The meeting, the Colonel discovered, was taking place at the Pentagon, not at the White House. That seemed unusual. But why should anything be usual today, with hordes of alien beings wandering the face of the Earth?

It was quite all right with the Colonel to be plodding around in the vast but familiar corridors of the Pentagon once again. He had no illusions about the activities that had gone on in this place over the years or some of the people who had taken part in them, but he was no more inclined to take umbrage at the building simply because stupid or even evil decisions had been made within it than a bishop recalled to Rome would take umbrage at the Vatican because some of its occupants over the centuries had been other than saintly. The Pentagon was just a building, after all. And it had been the center of his professional life for three decades.

Very little had changed in the twelve or thirteen years since he had last set foot within it. The air in the long corridors had the same stale synthetic smell, the lighting fixtures were no more beautiful than they had been and still cast that sickly light, the walls were as drab as ever.

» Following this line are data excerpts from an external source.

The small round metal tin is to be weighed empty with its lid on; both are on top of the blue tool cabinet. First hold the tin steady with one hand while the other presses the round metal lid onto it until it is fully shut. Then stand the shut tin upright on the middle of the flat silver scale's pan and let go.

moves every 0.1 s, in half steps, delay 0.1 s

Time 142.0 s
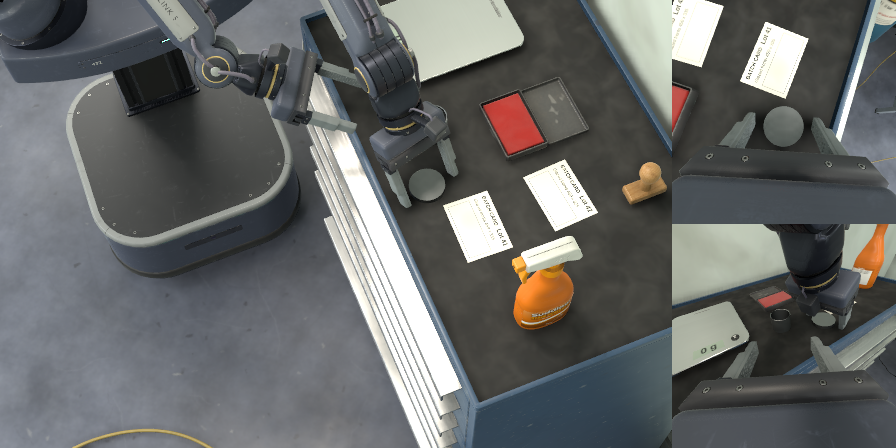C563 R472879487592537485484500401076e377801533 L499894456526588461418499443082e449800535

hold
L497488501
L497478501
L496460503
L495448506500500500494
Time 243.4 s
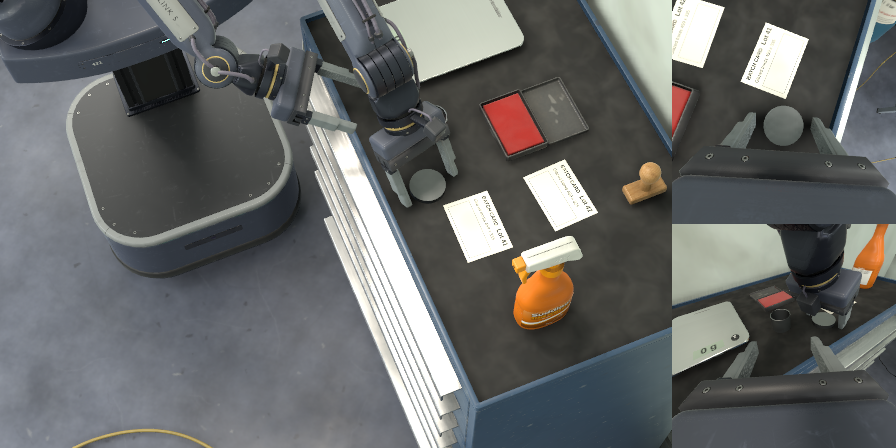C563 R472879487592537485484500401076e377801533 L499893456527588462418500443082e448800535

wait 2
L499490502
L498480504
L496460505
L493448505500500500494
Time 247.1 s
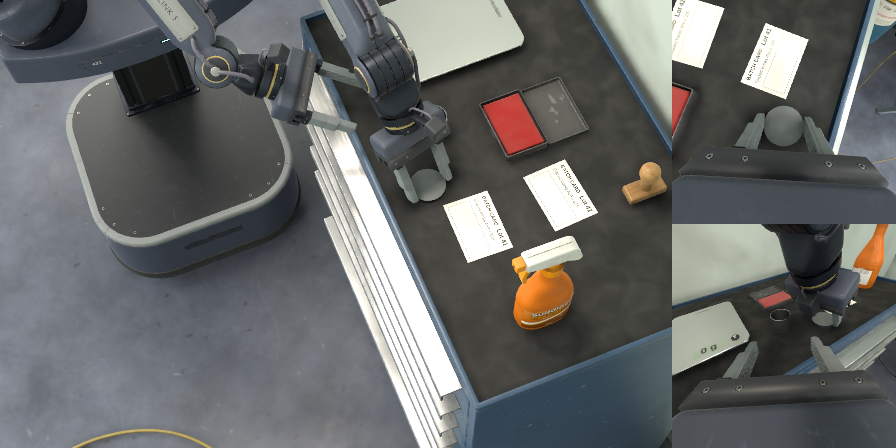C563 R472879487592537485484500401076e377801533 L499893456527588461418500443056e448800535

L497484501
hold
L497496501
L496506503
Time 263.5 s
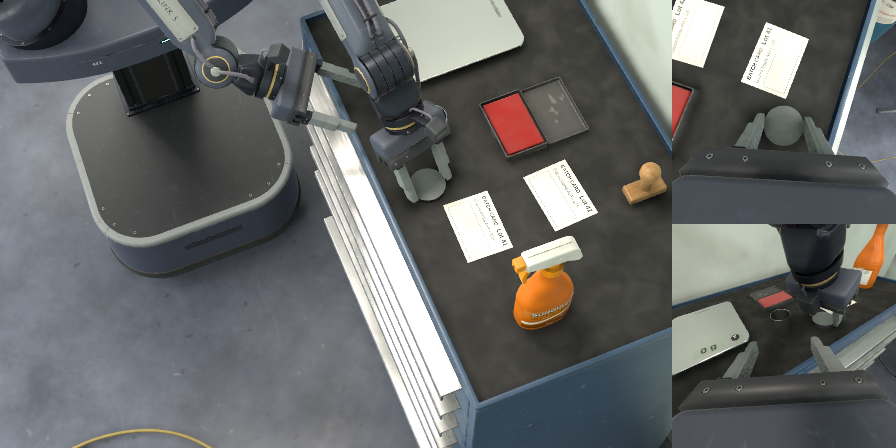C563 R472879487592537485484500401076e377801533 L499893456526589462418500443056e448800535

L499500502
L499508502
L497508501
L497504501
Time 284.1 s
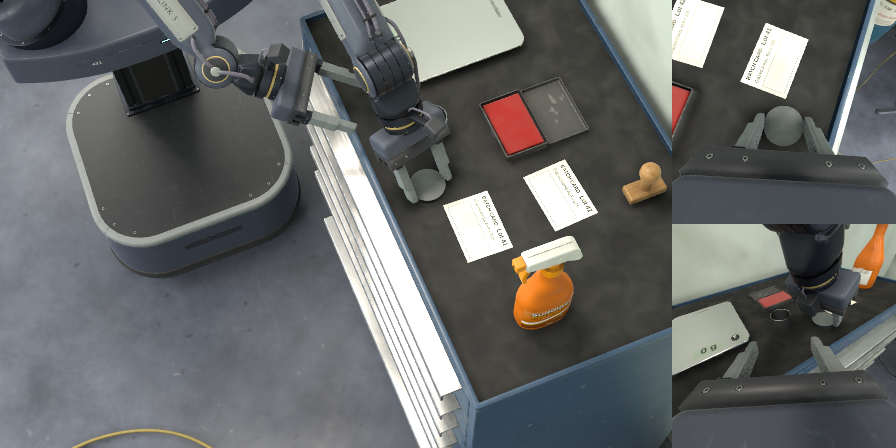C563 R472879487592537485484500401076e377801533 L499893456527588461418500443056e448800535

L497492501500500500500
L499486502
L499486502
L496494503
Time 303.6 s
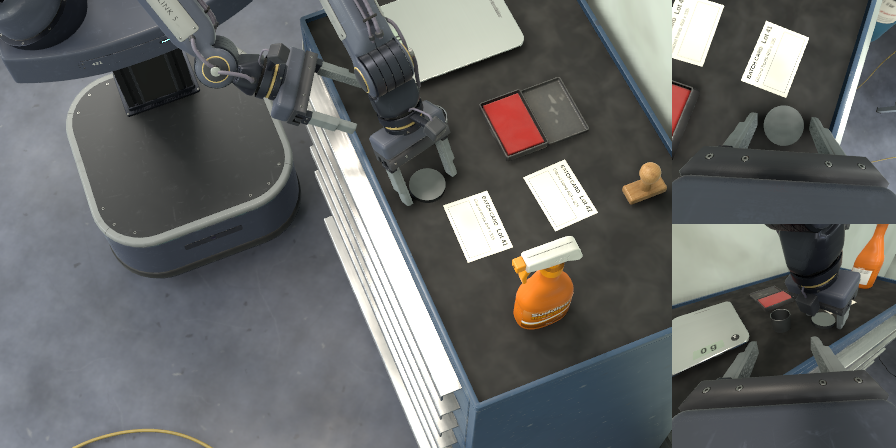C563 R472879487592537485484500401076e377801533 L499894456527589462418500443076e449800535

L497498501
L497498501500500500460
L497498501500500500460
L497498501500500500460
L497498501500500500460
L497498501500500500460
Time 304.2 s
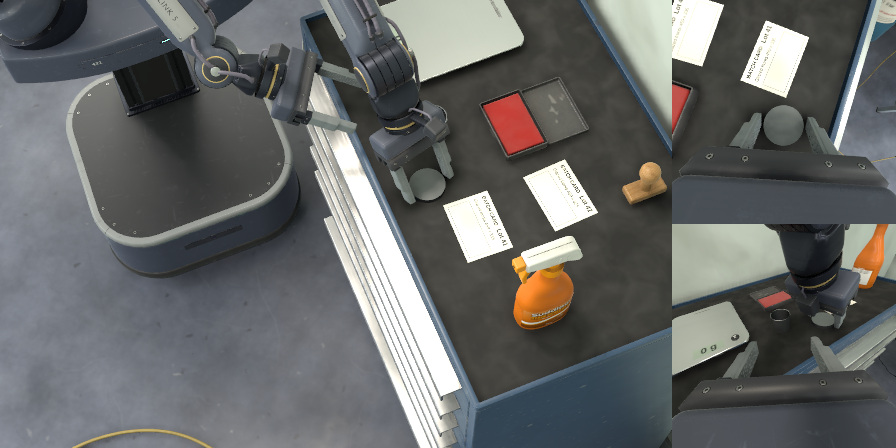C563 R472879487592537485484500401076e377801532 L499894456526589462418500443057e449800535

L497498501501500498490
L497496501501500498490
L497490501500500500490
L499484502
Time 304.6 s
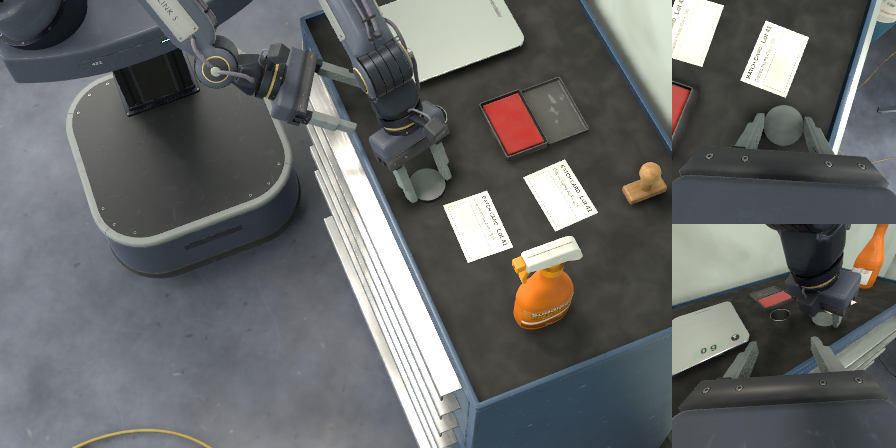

One difference he noticed was that the guards at the various checkpoints were much younger—he would easily have believed that they were high-school boys and girls, though he suspected they actually were a little older than that—and some of the security procedures were different, now, too.

These days they screened people to see whether they had biochip implants in their arms, for example. “Sorry,” the Colonel said, grinning. “I’m not that modern.” But they screened him for implants anyway, and very thoroughly. And moved him on through pretty quickly after that, though the other three who had flown with him from California, the ruddy-bearded UCLA professor and the CalTech astronomer with the British accent and that lovely but somewhat dazed young dark-haired woman who had actually been held for a short time as a hostage aboard the alien spaceship, were kept back for more elaborate interrogation, as civilians usually were.

As he approached the meeting room itself, the Colonel began to ratchet himself up a couple of gears, getting himself up to speed for whatever lay ahead.

Once upon a time, some thirty years ago, he had been part of the strategic planning team in Saigon, helping to run a war that could not possibly have been won, coping on a day-by-day basis with the task of tracking down the worms that kept wriggling up through the quicksand and trying to put them in their proper cans, while simultaneously searching for the light at the end of the tunnel. He had distinguished himself pretty considerably in that capacity, which was why he had started his Vietnam tour as a second lieutenant and finished it as a major, with further promotions ahead.

But he had given all that high-powered stuff up, long ago, first for a post-Vietnam doctorate in Asian studies and a teaching appointment at the Academy, and then, after his wife’s death, for the quiet life of a fuddy-duddy walnut farmer in the hills above Santa Barbara. He was, here and now in the charming first decade of the charming twenty-first century, too far out of things to know or care much about the contemporary world, having participated neither in the glorious Net that everybody was plugged into, nor the even newer and glitzier world of biochip implants, nor, in fact, anything else of importance that had happened since about 1995.

Today, though, he needed to reactivate his thinking cap and call upon the smarts that had been at his command in the good old days of the epic battle for the hearts and minds of those pleasant but complicated people out there in the rice paddies of the Mekong Delta.